This file booking photo provided by the Rexburg (Idaho) Police Department shows Chad Daybell, who was arrested June 9, 2020. Daybell, of Idaho, who is charged with destroying evidence after police said the bodies of two missing kids were found on his Idaho property has pleaded not guilty.

BOISE, Idaho >> A man charged with destroying evidence after police said the bodies of two missing kids were found on his Idaho property has pleaded not guilty.

Chad Daybell’s attorney, John Prior, filed documents notifying the court of Daybell’s not-guilty plea late last week. He said Daybell requested a preliminary hearing and a jury trial.

Police found the remains of 17-year-old Tylee Ryan and her brother, 7-year-old Joshua “JJ” Vallow, on June 9 after months of searching. They hadn’t been seen since September, and investigators said the children’s mother Lori Vallow Daybell and her husband Chad both lied to police about their whereabouts.

Lori Daybell has been in jail since February, charged with child abandonment and obstructing the investigation. Her attorney has indicated she intends to defend herself against the charges. Both Daybells are being held on $1 million bond, and both are scheduled for preliminary hearings next month.

Police began searching for Tylee and JJ in November after relatives raised concerns. Police say the Daybells lied to investigators about the children’s whereabouts before quietly leaving Idaho. They were found in Hawaii months later.

The case spans several states and began when Lori Daybell’s brother shot and killied her estranged husband, Charles Vallow, in suburban Phoenix last summer in what he asserted was self-defense. Vallow was seeking a divorce, saying Lori believed she had become a god-like figure who was responsible for ushering in the biblical end times.

Her brother, Alex Cox, then died in December of an apparent blood clot in his lung.

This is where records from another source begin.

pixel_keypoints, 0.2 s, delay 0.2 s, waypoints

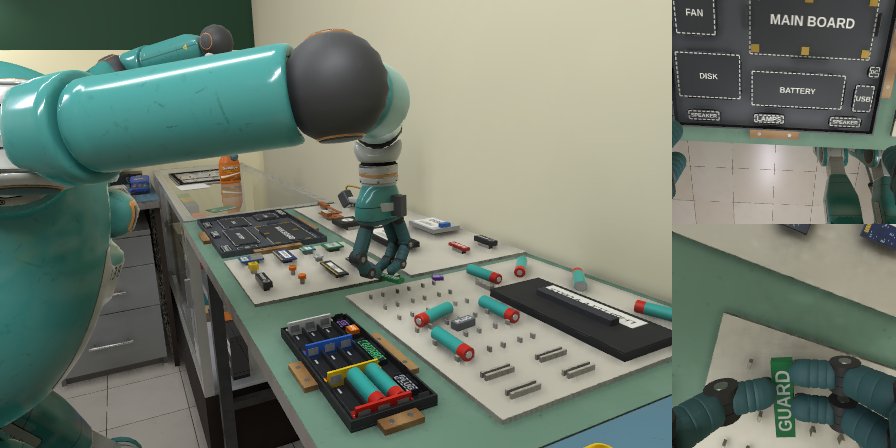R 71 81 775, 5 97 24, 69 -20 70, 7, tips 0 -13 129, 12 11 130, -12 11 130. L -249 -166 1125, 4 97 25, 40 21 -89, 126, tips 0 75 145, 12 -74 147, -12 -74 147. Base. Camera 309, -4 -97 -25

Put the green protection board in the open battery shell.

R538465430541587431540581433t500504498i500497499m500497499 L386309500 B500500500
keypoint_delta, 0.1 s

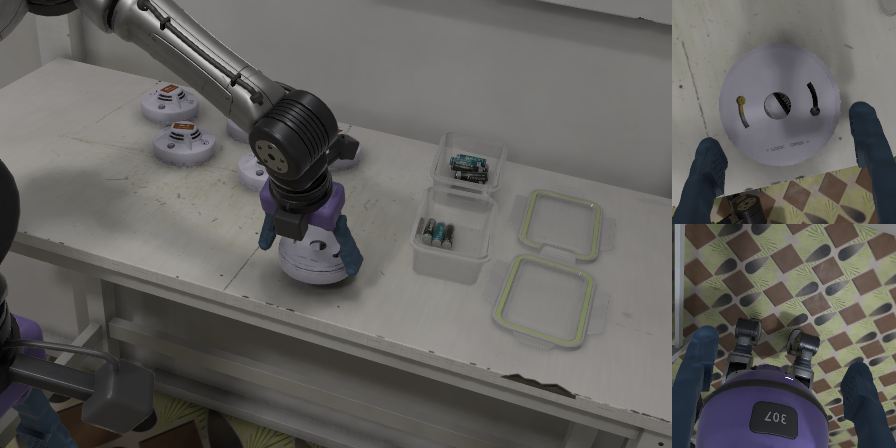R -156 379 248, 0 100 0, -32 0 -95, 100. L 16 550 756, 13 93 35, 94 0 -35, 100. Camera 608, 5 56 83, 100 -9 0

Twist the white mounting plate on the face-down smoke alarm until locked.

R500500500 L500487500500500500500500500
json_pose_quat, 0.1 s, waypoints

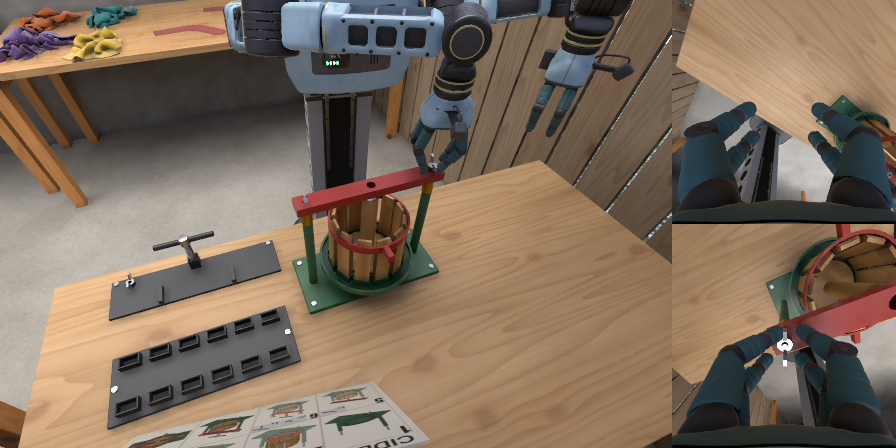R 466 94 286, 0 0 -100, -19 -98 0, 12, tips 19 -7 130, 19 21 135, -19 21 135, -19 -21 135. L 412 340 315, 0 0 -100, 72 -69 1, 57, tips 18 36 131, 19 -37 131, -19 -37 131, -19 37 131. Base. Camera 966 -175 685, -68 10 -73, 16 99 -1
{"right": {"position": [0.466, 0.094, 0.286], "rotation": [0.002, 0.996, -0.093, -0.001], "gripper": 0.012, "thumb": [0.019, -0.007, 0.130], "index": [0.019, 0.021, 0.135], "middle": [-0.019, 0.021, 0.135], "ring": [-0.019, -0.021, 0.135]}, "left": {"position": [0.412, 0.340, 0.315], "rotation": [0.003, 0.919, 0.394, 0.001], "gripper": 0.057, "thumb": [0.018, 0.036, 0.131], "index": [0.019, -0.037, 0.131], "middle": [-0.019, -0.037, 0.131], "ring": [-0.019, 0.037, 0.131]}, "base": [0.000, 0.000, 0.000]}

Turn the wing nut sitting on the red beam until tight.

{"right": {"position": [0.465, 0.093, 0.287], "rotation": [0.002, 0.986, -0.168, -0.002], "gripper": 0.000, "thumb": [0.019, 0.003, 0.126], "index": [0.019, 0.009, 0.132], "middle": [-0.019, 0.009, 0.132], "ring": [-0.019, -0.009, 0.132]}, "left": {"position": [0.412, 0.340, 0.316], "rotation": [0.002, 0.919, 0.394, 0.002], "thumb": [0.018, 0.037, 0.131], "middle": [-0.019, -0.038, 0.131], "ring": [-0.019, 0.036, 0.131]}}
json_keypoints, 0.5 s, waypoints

Shortly after Vallow’s death, Lori and the children moved to Idaho, where Chad Daybell lived. He ran a small publishing company, putting out many fiction books he wrote about apocalyptic scenarios loosely based on the theology of The Church of Jesus Christ of Latter-day Saints. He also recorded podcasts about preparing for biblical end times, and friends said he claimed to be able to receive visions from “beyond the veil.”

He was married to Tammy Daybell, who died in her sleep last October of what her obituary said were natural causes. Authorities grew suspicious when Chad Daybell married Lori just two weeks later, and they had Tammy Daybell’s body exhumed in December. The results of that autopsy have not been released.